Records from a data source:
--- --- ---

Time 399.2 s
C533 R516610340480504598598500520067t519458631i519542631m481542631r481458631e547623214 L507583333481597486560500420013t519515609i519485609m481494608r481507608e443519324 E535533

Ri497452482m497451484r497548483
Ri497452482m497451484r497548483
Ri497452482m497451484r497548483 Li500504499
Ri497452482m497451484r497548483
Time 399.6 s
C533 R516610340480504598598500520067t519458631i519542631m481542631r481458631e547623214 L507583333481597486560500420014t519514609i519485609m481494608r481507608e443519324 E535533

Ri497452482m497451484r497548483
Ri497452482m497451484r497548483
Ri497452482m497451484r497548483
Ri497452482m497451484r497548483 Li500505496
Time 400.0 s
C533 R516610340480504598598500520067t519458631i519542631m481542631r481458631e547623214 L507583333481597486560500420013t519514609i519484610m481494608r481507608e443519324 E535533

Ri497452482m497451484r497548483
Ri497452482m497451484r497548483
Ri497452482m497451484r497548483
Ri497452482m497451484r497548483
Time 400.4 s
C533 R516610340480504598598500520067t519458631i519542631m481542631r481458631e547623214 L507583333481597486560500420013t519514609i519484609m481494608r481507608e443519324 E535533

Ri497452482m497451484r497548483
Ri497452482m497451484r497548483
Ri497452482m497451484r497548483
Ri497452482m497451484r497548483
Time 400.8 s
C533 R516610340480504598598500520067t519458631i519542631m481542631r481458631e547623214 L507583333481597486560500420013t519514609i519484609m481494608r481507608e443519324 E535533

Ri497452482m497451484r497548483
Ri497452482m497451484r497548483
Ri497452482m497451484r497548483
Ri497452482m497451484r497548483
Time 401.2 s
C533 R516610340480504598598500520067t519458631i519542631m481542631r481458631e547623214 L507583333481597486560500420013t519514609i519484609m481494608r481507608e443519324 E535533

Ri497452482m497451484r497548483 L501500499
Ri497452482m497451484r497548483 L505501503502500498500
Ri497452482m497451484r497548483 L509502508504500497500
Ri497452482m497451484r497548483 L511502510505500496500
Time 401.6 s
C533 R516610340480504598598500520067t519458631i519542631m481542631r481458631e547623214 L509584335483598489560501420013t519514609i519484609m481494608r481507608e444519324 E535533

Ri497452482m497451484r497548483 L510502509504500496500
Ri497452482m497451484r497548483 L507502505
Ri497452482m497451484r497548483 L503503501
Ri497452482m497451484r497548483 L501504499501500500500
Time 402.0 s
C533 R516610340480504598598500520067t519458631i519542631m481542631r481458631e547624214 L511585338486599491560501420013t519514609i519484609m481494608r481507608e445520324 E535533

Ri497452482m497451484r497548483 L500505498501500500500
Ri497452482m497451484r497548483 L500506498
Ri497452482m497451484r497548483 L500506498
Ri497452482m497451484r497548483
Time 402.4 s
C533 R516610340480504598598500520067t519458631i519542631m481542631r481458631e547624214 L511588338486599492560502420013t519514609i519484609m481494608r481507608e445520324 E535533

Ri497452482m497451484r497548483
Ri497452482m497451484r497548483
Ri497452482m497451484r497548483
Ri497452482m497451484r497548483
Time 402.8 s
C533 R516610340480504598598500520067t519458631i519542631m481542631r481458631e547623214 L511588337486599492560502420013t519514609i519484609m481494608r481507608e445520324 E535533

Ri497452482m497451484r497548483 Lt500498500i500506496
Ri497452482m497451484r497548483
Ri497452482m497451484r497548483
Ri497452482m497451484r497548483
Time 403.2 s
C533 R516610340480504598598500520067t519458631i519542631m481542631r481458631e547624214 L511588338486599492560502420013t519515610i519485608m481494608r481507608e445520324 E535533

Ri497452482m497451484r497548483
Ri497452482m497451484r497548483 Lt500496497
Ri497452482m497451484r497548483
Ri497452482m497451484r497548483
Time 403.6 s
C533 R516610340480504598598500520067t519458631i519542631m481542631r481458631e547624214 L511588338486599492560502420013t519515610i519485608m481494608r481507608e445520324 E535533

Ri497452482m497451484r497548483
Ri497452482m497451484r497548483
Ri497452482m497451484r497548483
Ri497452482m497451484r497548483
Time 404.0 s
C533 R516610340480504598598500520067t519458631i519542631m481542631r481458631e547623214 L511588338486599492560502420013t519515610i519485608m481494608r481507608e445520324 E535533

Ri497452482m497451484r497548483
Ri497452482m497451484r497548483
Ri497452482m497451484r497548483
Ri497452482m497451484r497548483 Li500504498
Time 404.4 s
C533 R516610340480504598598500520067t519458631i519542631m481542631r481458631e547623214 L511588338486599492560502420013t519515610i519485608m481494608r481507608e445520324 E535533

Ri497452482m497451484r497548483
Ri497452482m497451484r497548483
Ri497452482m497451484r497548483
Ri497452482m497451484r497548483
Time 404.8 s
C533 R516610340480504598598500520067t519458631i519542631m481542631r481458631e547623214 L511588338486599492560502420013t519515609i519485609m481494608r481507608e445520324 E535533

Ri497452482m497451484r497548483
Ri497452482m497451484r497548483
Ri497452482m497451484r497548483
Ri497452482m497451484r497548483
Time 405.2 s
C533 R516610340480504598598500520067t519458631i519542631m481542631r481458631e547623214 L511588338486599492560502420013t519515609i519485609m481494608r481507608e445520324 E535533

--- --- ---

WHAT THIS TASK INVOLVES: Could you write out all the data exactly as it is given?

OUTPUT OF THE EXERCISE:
Time 399.2 s
C533 R516610340480504598598500520067t519458631i519542631m481542631r481458631e547623214 L507583333481597486560500420013t519515609i519485609m481494608r481507608e443519324 E535533

Ri497452482m497451484r497548483
Ri497452482m497451484r497548483
Ri497452482m497451484r497548483 Li500504499
Ri497452482m497451484r497548483
Time 399.6 s
C533 R516610340480504598598500520067t519458631i519542631m481542631r481458631e547623214 L507583333481597486560500420014t519514609i519485609m481494608r481507608e443519324 E535533

Ri497452482m497451484r497548483
Ri497452482m497451484r497548483
Ri497452482m497451484r497548483
Ri497452482m497451484r497548483 Li500505496
Time 400.0 s
C533 R516610340480504598598500520067t519458631i519542631m481542631r481458631e547623214 L507583333481597486560500420013t519514609i519484610m481494608r481507608e443519324 E535533

Ri497452482m497451484r497548483
Ri497452482m497451484r497548483
Ri497452482m497451484r497548483
Ri497452482m497451484r497548483
Time 400.4 s
C533 R516610340480504598598500520067t519458631i519542631m481542631r481458631e547623214 L507583333481597486560500420013t519514609i519484609m481494608r481507608e443519324 E535533

Ri497452482m497451484r497548483
Ri497452482m497451484r497548483
Ri497452482m497451484r497548483
Ri497452482m497451484r497548483
Time 400.8 s
C533 R516610340480504598598500520067t519458631i519542631m481542631r481458631e547623214 L507583333481597486560500420013t519514609i519484609m481494608r481507608e443519324 E535533

Ri497452482m497451484r497548483
Ri497452482m497451484r497548483
Ri497452482m497451484r497548483
Ri497452482m497451484r497548483
Time 401.2 s
C533 R516610340480504598598500520067t519458631i519542631m481542631r481458631e547623214 L507583333481597486560500420013t519514609i519484609m481494608r481507608e443519324 E535533

Ri497452482m497451484r497548483 L501500499
Ri497452482m497451484r497548483 L505501503502500498500
Ri497452482m497451484r497548483 L509502508504500497500
Ri497452482m497451484r497548483 L511502510505500496500
Time 401.6 s
C533 R516610340480504598598500520067t519458631i519542631m481542631r481458631e547623214 L509584335483598489560501420013t519514609i519484609m481494608r481507608e444519324 E535533

Ri497452482m497451484r497548483 L510502509504500496500
Ri497452482m497451484r497548483 L507502505
Ri497452482m497451484r497548483 L503503501
Ri497452482m497451484r497548483 L501504499501500500500
Time 402.0 s
C533 R516610340480504598598500520067t519458631i519542631m481542631r481458631e547624214 L511585338486599491560501420013t519514609i519484609m481494608r481507608e445520324 E535533

Ri497452482m497451484r497548483 L500505498501500500500
Ri497452482m497451484r497548483 L500506498
Ri497452482m497451484r497548483 L500506498
Ri497452482m497451484r497548483
Time 402.4 s
C533 R516610340480504598598500520067t519458631i519542631m481542631r481458631e547624214 L511588338486599492560502420013t519514609i519484609m481494608r481507608e445520324 E535533

Ri497452482m497451484r497548483
Ri497452482m497451484r497548483
Ri497452482m497451484r497548483
Ri497452482m497451484r497548483
Time 402.8 s
C533 R516610340480504598598500520067t519458631i519542631m481542631r481458631e547623214 L511588337486599492560502420013t519514609i519484609m481494608r481507608e445520324 E535533

Ri497452482m497451484r497548483 Lt500498500i500506496
Ri497452482m497451484r497548483
Ri497452482m497451484r497548483
Ri497452482m497451484r497548483
Time 403.2 s
C533 R516610340480504598598500520067t519458631i519542631m481542631r481458631e547624214 L511588338486599492560502420013t519515610i519485608m481494608r481507608e445520324 E535533

Ri497452482m497451484r497548483
Ri497452482m497451484r497548483 Lt500496497
Ri497452482m497451484r497548483
Ri497452482m497451484r497548483
Time 403.6 s
C533 R516610340480504598598500520067t519458631i519542631m481542631r481458631e547624214 L511588338486599492560502420013t519515610i519485608m481494608r481507608e445520324 E535533

Ri497452482m497451484r497548483
Ri497452482m497451484r497548483
Ri497452482m497451484r497548483
Ri497452482m497451484r497548483
Time 404.0 s
C533 R516610340480504598598500520067t519458631i519542631m481542631r481458631e547623214 L511588338486599492560502420013t519515610i519485608m481494608r481507608e445520324 E535533

Ri497452482m497451484r497548483
Ri497452482m497451484r497548483
Ri497452482m497451484r497548483
Ri497452482m497451484r497548483 Li500504498
Time 404.4 s
C533 R516610340480504598598500520067t519458631i519542631m481542631r481458631e547623214 L511588338486599492560502420013t519515610i519485608m481494608r481507608e445520324 E535533

Ri497452482m497451484r497548483
Ri497452482m497451484r497548483
Ri497452482m497451484r497548483
Ri497452482m497451484r497548483
Time 404.8 s
C533 R516610340480504598598500520067t519458631i519542631m481542631r481458631e547623214 L511588338486599492560502420013t519515609i519485609m481494608r481507608e445520324 E535533

Ri497452482m497451484r497548483
Ri497452482m497451484r497548483
Ri497452482m497451484r497548483
Ri497452482m497451484r497548483
Time 405.2 s
C533 R516610340480504598598500520067t519458631i519542631m481542631r481458631e547623214 L511588338486599492560502420013t519515609i519485609m481494608r481507608e445520324 E535533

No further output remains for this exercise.